喬弈緋用頭捂住被子,“出去出去,我要睡覺,誰都別來煩我。”
“要是老太爺知道了,會很擔心的。”瑤環哪肯讓小姐這般任性?“說不定還會責怪奴婢們照顧不周。”
“不關你的事。”喬弈緋蒙著被子,“我就想清凈清凈,都給我出去。”
可是,注定喬弈緋清凈不了,程嬤嬤快步過來,催促道:“小姐快起來,宮里來人了。”
“誰啊?”
“我的小祖宗誒,你快起來吧。”程嬤嬤手忙腳亂地把喬弈緋拉起來,“宮里的人可怠慢不得。”

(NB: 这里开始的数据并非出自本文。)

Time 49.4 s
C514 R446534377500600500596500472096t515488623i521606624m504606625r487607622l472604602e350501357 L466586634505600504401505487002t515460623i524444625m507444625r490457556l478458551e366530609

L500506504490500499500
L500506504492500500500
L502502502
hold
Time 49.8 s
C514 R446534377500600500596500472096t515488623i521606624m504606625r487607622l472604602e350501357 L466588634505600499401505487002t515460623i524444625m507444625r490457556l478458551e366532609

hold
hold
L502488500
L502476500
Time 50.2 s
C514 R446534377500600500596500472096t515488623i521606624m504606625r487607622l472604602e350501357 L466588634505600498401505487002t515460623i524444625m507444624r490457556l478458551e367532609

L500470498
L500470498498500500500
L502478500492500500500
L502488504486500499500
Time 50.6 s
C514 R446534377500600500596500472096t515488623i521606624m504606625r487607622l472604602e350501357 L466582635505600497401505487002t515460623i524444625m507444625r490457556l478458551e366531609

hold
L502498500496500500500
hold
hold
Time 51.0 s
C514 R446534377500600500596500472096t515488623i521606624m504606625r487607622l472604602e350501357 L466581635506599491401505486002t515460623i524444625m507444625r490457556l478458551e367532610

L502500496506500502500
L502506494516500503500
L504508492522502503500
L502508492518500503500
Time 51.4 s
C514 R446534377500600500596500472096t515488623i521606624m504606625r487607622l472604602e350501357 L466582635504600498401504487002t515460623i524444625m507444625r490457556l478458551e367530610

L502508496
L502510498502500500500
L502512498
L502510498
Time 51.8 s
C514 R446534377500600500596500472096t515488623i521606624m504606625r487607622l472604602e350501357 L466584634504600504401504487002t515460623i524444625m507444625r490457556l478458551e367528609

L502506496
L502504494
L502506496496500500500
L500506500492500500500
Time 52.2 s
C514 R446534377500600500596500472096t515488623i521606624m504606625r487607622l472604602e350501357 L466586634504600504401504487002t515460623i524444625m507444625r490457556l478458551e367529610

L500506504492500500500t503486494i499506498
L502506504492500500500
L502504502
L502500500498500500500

喬弈緋一夜根本沒睡,把秦湛從頭到腳仔仔細細罵了一遍還不解氣,又從腳到頭來來回回罵了好幾遍,還是難消心頭之恨。
看著小姐頂著兩個大黑眼圈,程嬤嬤心疼極了,連忙吩咐瑤環趕緊敷一敷揉一揉。
喬氏向來會做人,對宮里的人更是慷慨大方,出手不凡,所以,前來傳旨的公公一直眉開眼笑,“寧樂郡主,咱家來傳皇上口諭,今晚進宮參加為鋮王殿下踐行的宮宴。”